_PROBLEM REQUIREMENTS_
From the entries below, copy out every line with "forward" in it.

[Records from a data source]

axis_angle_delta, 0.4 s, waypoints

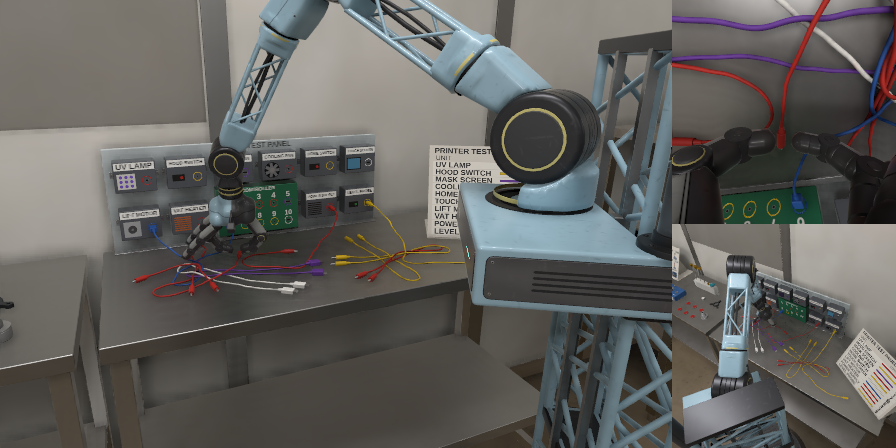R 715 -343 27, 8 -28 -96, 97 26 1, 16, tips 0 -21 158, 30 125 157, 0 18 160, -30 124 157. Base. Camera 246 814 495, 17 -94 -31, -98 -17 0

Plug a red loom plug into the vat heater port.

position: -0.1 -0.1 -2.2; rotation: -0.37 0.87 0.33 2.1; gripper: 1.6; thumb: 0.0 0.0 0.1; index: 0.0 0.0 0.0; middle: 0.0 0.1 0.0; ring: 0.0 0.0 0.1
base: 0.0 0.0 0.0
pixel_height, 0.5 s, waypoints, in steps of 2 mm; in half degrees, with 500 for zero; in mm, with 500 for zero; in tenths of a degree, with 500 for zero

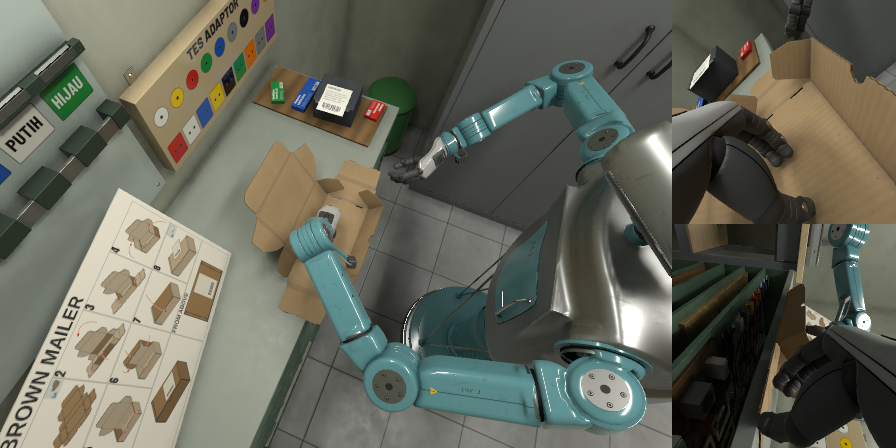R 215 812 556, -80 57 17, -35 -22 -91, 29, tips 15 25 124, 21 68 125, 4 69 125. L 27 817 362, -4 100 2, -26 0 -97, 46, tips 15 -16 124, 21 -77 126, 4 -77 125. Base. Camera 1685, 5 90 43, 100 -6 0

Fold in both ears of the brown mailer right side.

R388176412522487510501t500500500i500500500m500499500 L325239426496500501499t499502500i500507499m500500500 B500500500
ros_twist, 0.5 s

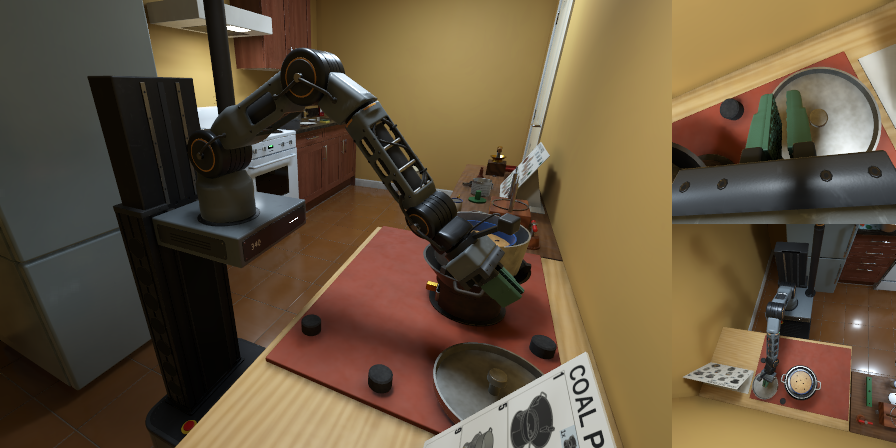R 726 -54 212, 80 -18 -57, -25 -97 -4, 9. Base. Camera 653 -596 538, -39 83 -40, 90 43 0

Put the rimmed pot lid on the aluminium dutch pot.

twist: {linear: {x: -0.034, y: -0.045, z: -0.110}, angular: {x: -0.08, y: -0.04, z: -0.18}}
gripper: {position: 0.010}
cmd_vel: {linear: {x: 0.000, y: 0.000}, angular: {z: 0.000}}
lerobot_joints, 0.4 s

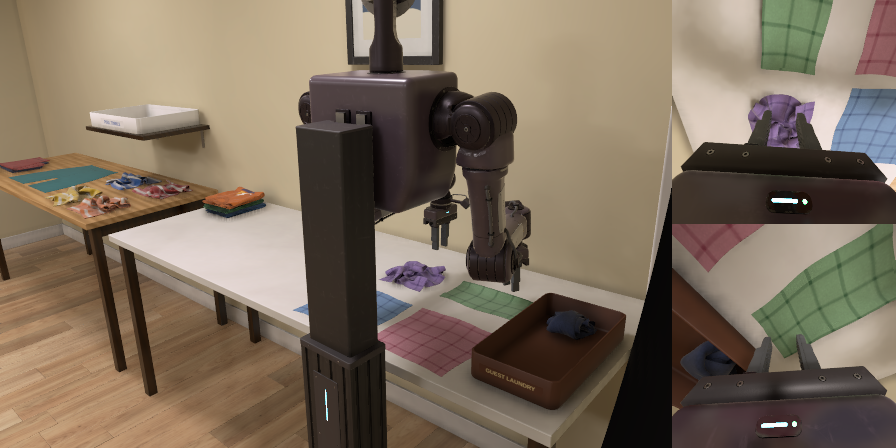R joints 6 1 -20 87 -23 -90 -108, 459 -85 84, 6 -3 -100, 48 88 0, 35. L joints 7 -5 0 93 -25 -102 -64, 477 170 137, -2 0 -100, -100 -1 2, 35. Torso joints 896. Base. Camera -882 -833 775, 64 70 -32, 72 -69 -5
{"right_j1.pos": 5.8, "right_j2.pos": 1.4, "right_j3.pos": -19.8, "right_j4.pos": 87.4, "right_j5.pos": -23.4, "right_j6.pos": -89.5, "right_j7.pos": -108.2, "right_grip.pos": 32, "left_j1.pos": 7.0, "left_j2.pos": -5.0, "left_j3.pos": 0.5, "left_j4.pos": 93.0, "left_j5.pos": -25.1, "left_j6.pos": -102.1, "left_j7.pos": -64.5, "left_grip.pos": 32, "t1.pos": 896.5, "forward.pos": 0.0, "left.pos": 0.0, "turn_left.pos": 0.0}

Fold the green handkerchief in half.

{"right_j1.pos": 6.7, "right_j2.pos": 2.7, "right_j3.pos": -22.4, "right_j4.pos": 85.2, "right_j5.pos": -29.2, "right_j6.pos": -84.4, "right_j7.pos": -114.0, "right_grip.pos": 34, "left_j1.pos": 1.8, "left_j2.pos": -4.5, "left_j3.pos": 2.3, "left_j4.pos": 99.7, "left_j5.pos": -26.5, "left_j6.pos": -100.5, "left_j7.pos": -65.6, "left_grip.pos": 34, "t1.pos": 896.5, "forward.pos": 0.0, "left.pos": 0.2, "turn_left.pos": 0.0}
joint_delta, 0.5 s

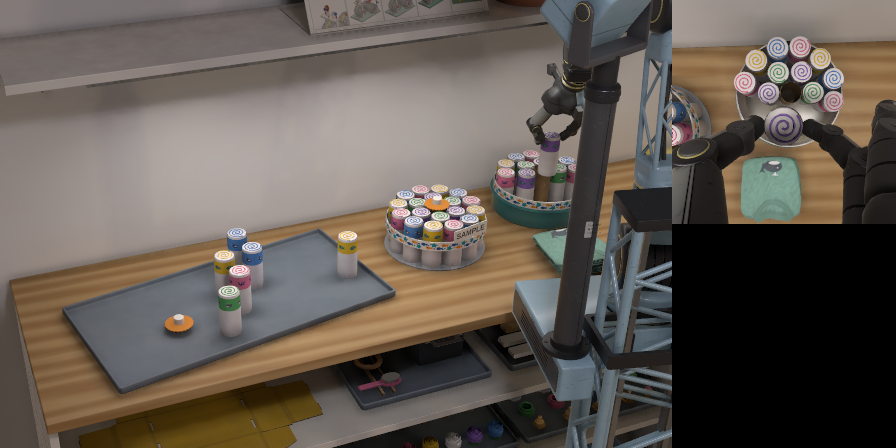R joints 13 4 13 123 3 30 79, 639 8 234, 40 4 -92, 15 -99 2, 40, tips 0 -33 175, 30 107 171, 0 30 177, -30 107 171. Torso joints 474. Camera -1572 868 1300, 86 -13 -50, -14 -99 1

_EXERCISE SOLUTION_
{"right_j1.pos": 5.8, "right_j2.pos": 1.4, "right_j3.pos": -19.8, "right_j4.pos": 87.4, "right_j5.pos": -23.4, "right_j6.pos": -89.5, "right_j7.pos": -108.2, "right_grip.pos": 32, "left_j1.pos": 7.0, "left_j2.pos": -5.0, "left_j3.pos": 0.5, "left_j4.pos": 93.0, "left_j5.pos": -25.1, "left_j6.pos": -102.1, "left_j7.pos": -64.5, "left_grip.pos": 32, "t1.pos": 896.5, "forward.pos": 0.0, "left.pos": 0.0, "turn_left.pos": 0.0}
{"right_j1.pos": 6.7, "right_j2.pos": 2.7, "right_j3.pos": -22.4, "right_j4.pos": 85.2, "right_j5.pos": -29.2, "right_j6.pos": -84.4, "right_j7.pos": -114.0, "right_grip.pos": 34, "left_j1.pos": 1.8, "left_j2.pos": -4.5, "left_j3.pos": 2.3, "left_j4.pos": 99.7, "left_j5.pos": -26.5, "left_j6.pos": -100.5, "left_j7.pos": -65.6, "left_grip.pos": 34, "t1.pos": 896.5, "forward.pos": 0.0, "left.pos": 0.2, "turn_left.pos": 0.0}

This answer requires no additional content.